Parent/child relationships live in RelationshipComponent, but the actual world↔local math is centralised in Hazel/src/Hazel/Scene/TransformHierarchy.*. The helpers decompose the parent matrix carefully so non-uniform parent scale doesn't shear children — naïve matrix multiplication does, which is why no site in the engine should hand-roll the conversion.

HelperPurpose
GetWorldTransform(entity)Walks parents and returns the shear-safe world TRS.
SetWorldTransform(entity, world)Inverts through the parent chain to update the local TransformComponent.

Pitfalls

Don't add per-frame logic to Scene::OnUpdate

The Scene is orchestration-only. Per-frame work belongs in a TimeManager runner so phase ordering (Acquisition → Control → Physics → Validation → Export) stays observable and reorderable.

Don't cache entt::entity across save/load

Handles are recycled and reassigned on duplication. Persist UUIDs; resolve to a handle on demand.

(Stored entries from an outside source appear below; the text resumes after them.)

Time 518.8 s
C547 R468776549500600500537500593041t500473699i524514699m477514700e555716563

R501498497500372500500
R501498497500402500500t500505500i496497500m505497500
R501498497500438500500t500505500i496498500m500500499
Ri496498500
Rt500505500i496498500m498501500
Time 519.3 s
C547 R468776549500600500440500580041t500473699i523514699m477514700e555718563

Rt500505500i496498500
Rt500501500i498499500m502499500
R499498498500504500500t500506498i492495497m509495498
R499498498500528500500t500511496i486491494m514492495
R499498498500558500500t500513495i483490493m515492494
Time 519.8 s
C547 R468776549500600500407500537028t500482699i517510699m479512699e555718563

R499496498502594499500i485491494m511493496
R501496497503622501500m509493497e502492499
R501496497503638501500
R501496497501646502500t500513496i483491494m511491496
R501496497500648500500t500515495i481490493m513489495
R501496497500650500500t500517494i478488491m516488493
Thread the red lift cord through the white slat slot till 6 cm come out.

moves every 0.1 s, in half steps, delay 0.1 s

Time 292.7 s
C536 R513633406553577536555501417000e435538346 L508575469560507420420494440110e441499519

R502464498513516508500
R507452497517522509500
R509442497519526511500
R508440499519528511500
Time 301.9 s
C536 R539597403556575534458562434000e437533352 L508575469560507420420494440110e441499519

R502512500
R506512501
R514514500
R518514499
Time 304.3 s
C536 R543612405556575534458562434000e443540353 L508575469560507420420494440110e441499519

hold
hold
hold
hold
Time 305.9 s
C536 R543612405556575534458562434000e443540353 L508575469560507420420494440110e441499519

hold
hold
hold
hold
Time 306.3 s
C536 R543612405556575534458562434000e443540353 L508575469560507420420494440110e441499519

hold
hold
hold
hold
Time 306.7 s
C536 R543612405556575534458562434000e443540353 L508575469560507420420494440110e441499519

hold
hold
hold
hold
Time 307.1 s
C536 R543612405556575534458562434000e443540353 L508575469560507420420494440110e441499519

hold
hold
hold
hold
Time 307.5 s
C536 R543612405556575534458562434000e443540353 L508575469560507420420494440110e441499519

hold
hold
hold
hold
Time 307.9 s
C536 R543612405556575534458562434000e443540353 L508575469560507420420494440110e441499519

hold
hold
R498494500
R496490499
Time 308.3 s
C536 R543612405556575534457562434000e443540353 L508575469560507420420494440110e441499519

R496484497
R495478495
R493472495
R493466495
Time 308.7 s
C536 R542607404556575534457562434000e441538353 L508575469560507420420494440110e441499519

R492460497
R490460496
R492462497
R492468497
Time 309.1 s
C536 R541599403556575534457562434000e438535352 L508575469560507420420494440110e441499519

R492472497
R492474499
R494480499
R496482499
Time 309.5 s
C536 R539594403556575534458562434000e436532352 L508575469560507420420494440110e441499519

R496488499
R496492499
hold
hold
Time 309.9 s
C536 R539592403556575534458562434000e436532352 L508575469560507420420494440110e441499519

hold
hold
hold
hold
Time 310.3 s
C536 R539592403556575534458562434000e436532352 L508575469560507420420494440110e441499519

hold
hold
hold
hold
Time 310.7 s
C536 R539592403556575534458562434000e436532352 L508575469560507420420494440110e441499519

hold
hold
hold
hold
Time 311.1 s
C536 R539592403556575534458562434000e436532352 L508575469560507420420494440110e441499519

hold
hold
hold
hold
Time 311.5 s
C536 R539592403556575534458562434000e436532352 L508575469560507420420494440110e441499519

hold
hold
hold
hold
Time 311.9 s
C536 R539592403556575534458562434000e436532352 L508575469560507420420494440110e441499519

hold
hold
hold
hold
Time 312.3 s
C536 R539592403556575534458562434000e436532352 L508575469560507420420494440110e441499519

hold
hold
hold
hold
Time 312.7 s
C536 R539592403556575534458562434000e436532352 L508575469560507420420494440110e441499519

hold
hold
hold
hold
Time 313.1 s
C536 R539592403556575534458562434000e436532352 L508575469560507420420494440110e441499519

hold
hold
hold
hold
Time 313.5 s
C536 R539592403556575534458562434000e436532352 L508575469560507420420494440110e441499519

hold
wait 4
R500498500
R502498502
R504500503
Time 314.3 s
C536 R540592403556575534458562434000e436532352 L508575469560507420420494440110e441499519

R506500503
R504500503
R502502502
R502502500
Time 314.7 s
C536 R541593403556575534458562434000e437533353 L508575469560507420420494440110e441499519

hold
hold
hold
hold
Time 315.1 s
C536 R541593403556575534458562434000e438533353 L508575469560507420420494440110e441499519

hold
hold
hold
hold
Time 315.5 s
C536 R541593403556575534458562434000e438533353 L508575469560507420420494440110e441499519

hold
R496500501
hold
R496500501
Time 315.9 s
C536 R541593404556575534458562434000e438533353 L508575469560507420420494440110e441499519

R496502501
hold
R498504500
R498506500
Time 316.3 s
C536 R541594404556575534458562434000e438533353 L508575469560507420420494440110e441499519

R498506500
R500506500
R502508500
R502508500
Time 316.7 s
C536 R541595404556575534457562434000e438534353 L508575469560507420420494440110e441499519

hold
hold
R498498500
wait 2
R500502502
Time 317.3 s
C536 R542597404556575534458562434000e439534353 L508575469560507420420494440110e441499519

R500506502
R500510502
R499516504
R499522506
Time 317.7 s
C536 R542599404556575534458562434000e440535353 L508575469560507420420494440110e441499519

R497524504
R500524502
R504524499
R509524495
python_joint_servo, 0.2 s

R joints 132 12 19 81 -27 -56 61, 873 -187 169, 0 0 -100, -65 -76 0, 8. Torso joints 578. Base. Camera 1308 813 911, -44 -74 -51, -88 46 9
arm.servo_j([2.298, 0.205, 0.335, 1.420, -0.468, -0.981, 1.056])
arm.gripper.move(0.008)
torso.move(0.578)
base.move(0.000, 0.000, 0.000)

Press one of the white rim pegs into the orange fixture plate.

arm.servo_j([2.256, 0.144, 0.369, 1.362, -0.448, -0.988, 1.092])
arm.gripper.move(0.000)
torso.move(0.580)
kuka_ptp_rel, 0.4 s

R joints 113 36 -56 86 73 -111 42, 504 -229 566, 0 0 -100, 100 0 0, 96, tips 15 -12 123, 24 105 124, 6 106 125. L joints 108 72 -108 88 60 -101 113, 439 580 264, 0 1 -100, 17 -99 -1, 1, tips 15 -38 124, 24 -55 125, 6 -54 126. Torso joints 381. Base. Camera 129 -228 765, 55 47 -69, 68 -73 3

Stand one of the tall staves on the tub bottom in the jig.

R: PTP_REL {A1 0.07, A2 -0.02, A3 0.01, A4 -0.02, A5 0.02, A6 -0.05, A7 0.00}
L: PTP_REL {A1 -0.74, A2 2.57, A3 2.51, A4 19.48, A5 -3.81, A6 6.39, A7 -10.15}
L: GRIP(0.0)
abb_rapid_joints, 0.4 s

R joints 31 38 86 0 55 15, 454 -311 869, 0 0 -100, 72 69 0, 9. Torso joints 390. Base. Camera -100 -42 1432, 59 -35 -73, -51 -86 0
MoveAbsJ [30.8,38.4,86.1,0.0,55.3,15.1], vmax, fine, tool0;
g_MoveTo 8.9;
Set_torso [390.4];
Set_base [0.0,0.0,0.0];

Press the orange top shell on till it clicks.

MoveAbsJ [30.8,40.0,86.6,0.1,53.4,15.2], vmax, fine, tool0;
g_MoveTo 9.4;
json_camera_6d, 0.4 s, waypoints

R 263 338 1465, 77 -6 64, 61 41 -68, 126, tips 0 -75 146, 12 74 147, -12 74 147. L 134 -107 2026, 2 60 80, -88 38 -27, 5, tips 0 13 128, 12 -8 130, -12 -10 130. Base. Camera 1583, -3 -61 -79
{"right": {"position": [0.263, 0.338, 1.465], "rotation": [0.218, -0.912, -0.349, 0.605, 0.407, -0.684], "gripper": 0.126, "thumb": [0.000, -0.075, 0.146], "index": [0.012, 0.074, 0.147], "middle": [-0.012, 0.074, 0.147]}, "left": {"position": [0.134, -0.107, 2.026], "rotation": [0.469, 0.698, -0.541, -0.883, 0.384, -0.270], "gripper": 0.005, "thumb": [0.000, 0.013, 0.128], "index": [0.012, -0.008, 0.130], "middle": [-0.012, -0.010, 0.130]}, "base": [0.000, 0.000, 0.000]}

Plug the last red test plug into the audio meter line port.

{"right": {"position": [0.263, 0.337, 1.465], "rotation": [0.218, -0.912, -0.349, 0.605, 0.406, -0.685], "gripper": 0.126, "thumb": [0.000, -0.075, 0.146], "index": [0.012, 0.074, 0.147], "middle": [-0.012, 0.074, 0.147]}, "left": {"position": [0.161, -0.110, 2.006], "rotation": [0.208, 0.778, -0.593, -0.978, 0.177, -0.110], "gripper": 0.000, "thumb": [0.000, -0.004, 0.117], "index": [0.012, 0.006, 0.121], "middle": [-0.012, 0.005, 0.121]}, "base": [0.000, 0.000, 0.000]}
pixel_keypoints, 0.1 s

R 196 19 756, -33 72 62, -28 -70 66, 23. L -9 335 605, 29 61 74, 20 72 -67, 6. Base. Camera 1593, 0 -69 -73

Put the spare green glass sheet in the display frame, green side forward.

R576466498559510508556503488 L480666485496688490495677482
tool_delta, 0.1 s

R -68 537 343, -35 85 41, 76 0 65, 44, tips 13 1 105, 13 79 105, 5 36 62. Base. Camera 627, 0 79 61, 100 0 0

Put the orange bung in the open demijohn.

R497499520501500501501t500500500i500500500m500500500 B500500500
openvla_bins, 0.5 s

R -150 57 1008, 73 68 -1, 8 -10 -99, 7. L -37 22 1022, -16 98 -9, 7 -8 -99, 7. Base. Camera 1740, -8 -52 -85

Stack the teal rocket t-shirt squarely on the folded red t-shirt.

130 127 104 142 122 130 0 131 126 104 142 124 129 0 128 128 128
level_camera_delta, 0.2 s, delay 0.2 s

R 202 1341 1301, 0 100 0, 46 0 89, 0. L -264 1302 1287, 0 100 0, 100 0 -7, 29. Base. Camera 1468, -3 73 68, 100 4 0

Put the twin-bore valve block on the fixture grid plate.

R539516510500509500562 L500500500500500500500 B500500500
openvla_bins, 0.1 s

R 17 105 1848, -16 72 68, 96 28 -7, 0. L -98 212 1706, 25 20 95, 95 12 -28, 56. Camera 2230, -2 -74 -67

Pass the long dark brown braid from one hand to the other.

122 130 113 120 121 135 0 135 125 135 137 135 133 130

Don't include the wrong way

Scene may depend on Physics, Asset, and Core. It must not depend on Editor, Renderer, or ScriptEngine — those layers depend on Scene, not the other way around.

Adding a component

Six touch points — see the full playbook in Playbook:

  1. Declare the POD in Components.h.
  2. If it should be duplicated on scene copy, register it in CopyableComponents.h.
  3. Add ser/deser in SceneSerializer.
  4. Draw editor UI in SceneHierarchyPanel::DrawComponents.
  5. Optional C# mirror in Hazel-ScriptCore.
  6. Optional ScriptGlue InternalCalls for that mirror.